「對於水人族來說,我還是‘幸運的標誌’嗎?」
「噢噢,當然是啊!」
亙笑得更燦爛了:「好,那麼,我授予基·基瑪幸運。我要他在任何戰鬥中戰無不勝。」
基·基瑪握緊雙拳:「交給我吧!凡是我看見的、我這雙手夠得著的,我要把他們保護到底,不受魔族侵害!」
索菲公主獨自遠離亙等人,冷清而孤獨。但是,當亙望向她時,她突然說話了:「請原諒我。」她勾著手指,垂著頭,「是我告訴美鶴先生黑暗寶玉所在之處,我說出瞭解開隱匿常暗之鏡的封印就可以接近寶玉的事。結果就是——這個樣子。」
因心中充滿苦惱和傷痛,她聲音沙啞。越傾訴,說出來的衝動越是煎熬著她。
「根本就沒想過會變成這樣子。我只是——只是想安慰美鶴先生。他被留在水晶宮裡,是那麼傷心、寂寞,我不忍心袖手旁觀。」
拉奧導師緩緩開口道:「美鶴欺騙你啦。他利用你了吧。」
索菲激烈地搖著頭:「我不覺得是這樣。不過、不過,結果是一樣的。我不明白他的想法。我是自作聰明,以為理解他而已,其實,我一點也不明白!」
亙沒有打算寬慰、安撫她,只是說了這樣的話:「你跟美鶴在現世的小姑長得很像。」
拉奧導師應該明白這句謎一樣的話的意思。亙抬頭望望導師瘦削的臉龐,導師靜靜地點頭。幻界反映著走過那裡的旅客的心思,改變自己的面貌。

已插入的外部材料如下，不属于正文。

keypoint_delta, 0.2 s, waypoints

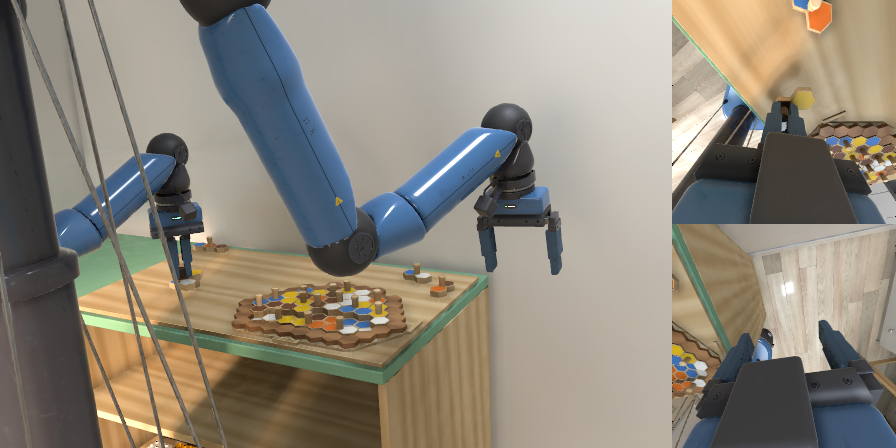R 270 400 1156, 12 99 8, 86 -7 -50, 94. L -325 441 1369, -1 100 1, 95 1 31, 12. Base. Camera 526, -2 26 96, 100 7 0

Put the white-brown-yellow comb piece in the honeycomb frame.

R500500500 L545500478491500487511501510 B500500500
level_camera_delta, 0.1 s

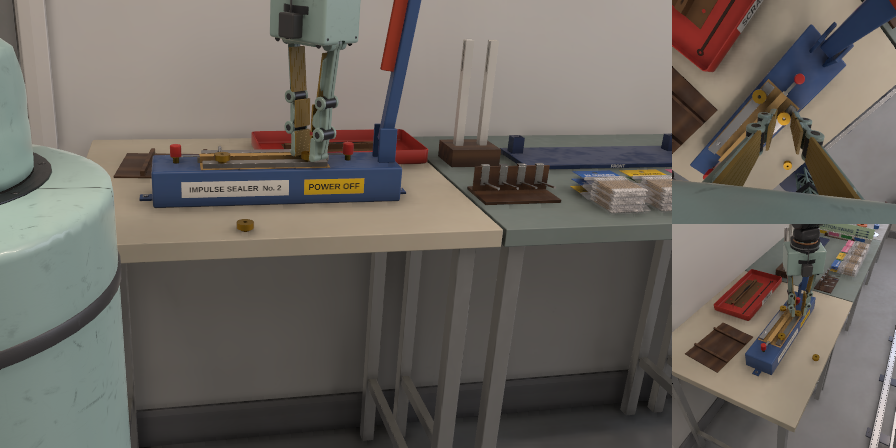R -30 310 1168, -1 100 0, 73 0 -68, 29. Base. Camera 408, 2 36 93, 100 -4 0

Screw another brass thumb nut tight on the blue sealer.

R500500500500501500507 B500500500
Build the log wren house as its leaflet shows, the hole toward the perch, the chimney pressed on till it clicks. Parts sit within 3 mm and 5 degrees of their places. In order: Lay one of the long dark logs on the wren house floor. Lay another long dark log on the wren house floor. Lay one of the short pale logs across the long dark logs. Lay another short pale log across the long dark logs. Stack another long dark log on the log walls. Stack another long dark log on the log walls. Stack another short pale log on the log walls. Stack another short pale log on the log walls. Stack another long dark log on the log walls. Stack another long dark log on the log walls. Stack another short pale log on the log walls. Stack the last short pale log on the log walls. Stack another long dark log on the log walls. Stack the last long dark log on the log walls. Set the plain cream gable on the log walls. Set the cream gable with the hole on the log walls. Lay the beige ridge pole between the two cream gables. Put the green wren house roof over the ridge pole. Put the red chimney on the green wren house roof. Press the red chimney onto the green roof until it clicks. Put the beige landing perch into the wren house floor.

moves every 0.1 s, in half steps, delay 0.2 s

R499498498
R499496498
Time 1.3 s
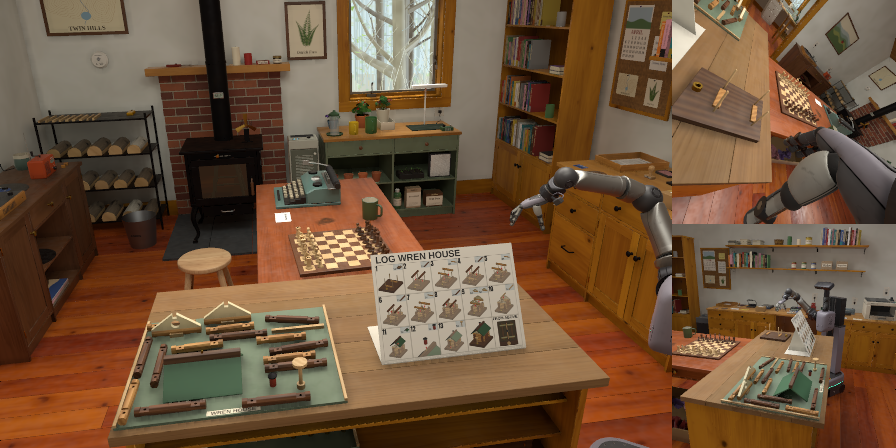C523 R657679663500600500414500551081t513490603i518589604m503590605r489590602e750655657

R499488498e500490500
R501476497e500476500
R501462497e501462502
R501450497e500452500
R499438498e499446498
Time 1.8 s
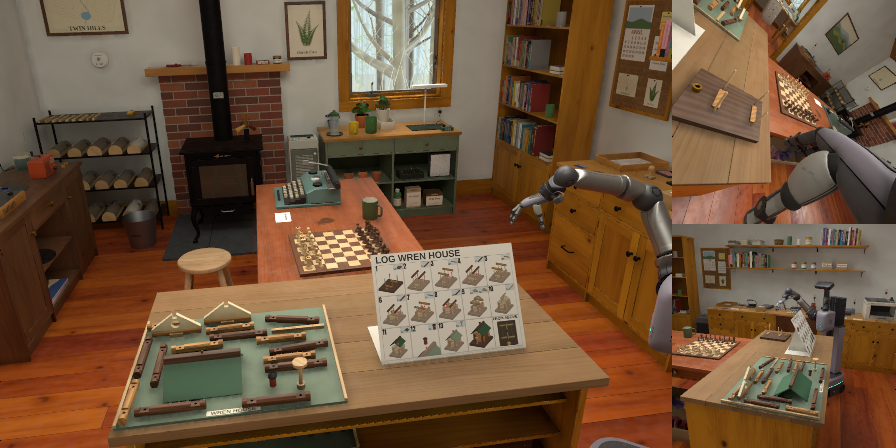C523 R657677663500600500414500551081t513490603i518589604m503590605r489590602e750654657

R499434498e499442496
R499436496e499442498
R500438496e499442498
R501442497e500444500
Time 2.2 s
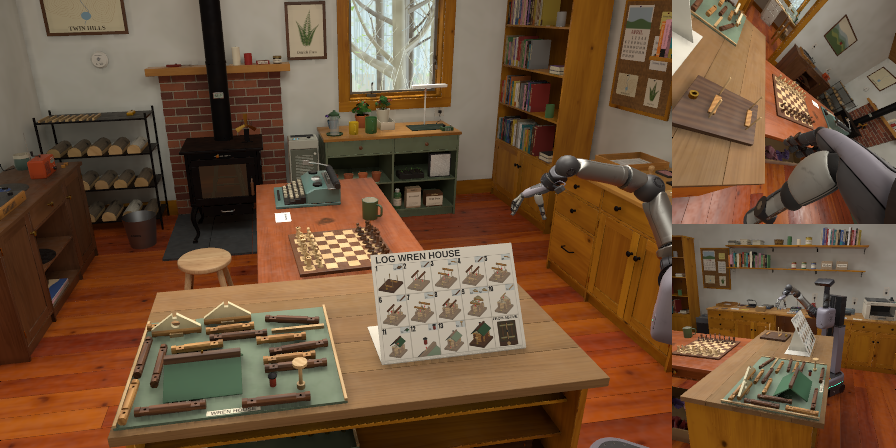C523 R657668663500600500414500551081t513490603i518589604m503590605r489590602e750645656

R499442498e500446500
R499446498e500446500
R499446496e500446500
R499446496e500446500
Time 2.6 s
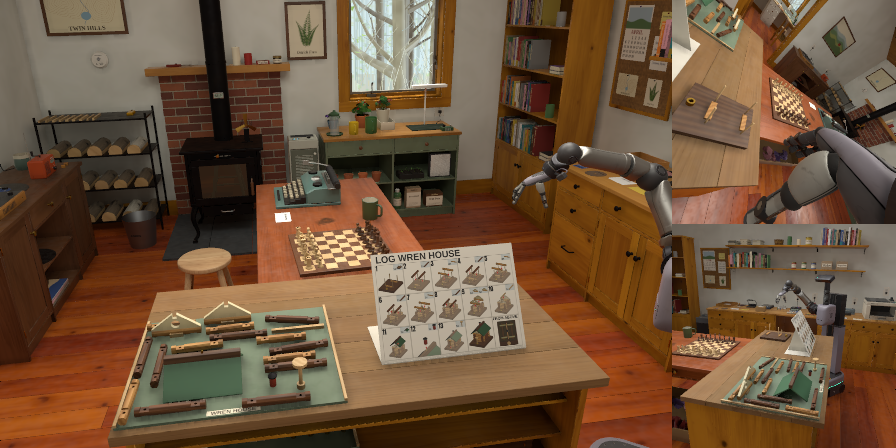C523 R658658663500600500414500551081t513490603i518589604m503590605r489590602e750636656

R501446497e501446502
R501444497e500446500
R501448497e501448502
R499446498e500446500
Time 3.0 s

「我見到美鶴的話,一定告訴他你被傷害了。具體經過如何,我們不知道。不過,你很傷心是確實的。他必須知道你的喪父之痛,我覺得。」
索菲雙手掩臉。
亙笑著又一次輕柔地拉拉米娜和基·基瑪的手,然後什麼也沒說,邁步踏入光環之中。
令人目眩。
光柱升起,高不可測、遠不可測。最初什麼也看不見。但就在心臟怦怦亂跳之中,出現了通往天上的階梯。是產生於光、由光形成的階梯。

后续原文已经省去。